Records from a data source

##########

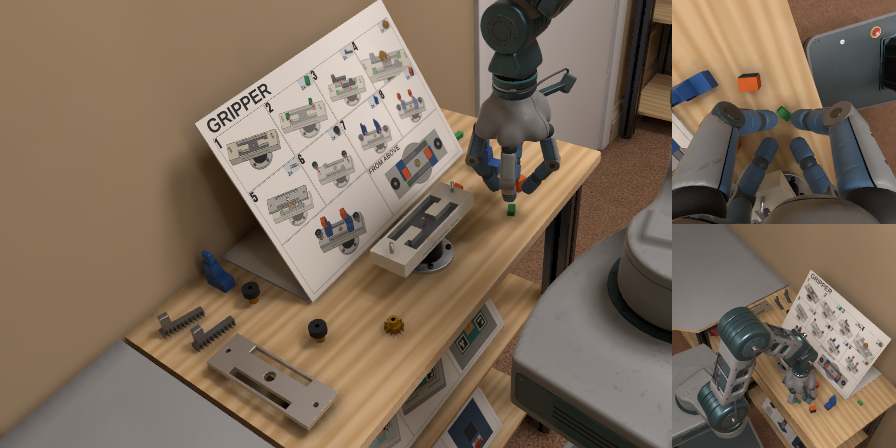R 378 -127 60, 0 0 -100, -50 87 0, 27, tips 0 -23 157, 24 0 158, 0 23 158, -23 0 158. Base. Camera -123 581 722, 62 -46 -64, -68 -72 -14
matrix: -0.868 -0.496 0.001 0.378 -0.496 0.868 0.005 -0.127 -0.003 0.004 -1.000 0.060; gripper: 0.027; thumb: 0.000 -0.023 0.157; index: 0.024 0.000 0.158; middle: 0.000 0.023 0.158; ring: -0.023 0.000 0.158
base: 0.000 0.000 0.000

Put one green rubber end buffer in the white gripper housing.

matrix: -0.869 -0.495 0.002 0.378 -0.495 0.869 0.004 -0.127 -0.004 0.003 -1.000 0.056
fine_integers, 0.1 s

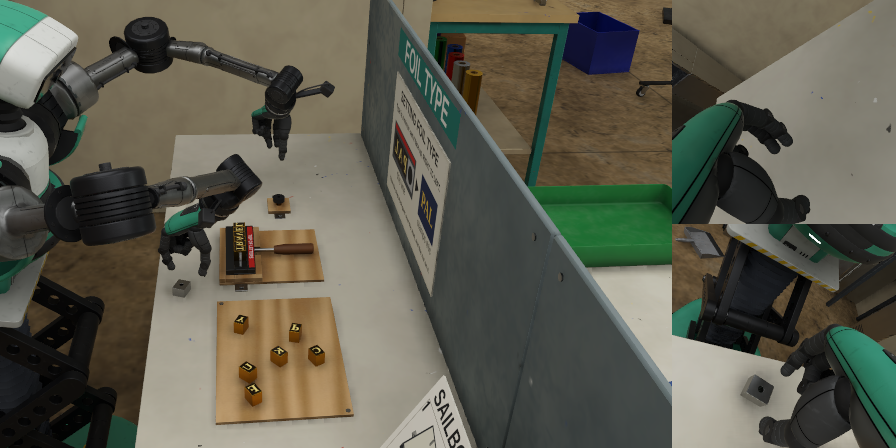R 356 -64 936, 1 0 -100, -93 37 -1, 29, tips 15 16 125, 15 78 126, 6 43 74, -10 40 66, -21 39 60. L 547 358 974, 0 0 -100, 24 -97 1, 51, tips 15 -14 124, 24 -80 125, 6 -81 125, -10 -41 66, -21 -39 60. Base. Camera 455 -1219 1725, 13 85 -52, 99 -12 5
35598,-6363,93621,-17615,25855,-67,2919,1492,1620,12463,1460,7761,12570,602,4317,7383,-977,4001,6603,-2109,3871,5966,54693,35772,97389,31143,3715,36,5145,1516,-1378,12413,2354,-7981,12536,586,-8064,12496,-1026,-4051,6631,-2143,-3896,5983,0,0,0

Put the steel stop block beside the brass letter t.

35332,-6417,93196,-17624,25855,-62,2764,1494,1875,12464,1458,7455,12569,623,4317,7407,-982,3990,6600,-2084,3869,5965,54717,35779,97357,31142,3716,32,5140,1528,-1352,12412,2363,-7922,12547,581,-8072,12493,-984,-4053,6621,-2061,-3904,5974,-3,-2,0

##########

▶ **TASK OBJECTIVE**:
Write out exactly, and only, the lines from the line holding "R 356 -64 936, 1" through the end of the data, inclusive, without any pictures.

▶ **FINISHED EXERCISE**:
R 356 -64 936, 1 0 -100, -93 37 -1, 29, tips 15 16 125, 15 78 126, 6 43 74, -10 40 66, -21 39 60. L 547 358 974, 0 0 -100, 24 -97 1, 51, tips 15 -14 124, 24 -80 125, 6 -81 125, -10 -41 66, -21 -39 60. Base. Camera 455 -1219 1725, 13 85 -52, 99 -12 5
35598,-6363,93621,-17615,25855,-67,2919,1492,1620,12463,1460,7761,12570,602,4317,7383,-977,4001,6603,-2109,3871,5966,54693,35772,97389,31143,3715,36,5145,1516,-1378,12413,2354,-7981,12536,586,-8064,12496,-1026,-4051,6631,-2143,-3896,5983,0,0,0

Put the steel stop block beside the brass letter t.

35332,-6417,93196,-17624,25855,-62,2764,1494,1875,12464,1458,7455,12569,623,4317,7407,-982,3990,6600,-2084,3869,5965,54717,35779,97357,31142,3716,32,5140,1528,-1352,12412,2363,-7922,12547,581,-8072,12493,-984,-4053,6621,-2061,-3904,5974,-3,-2,0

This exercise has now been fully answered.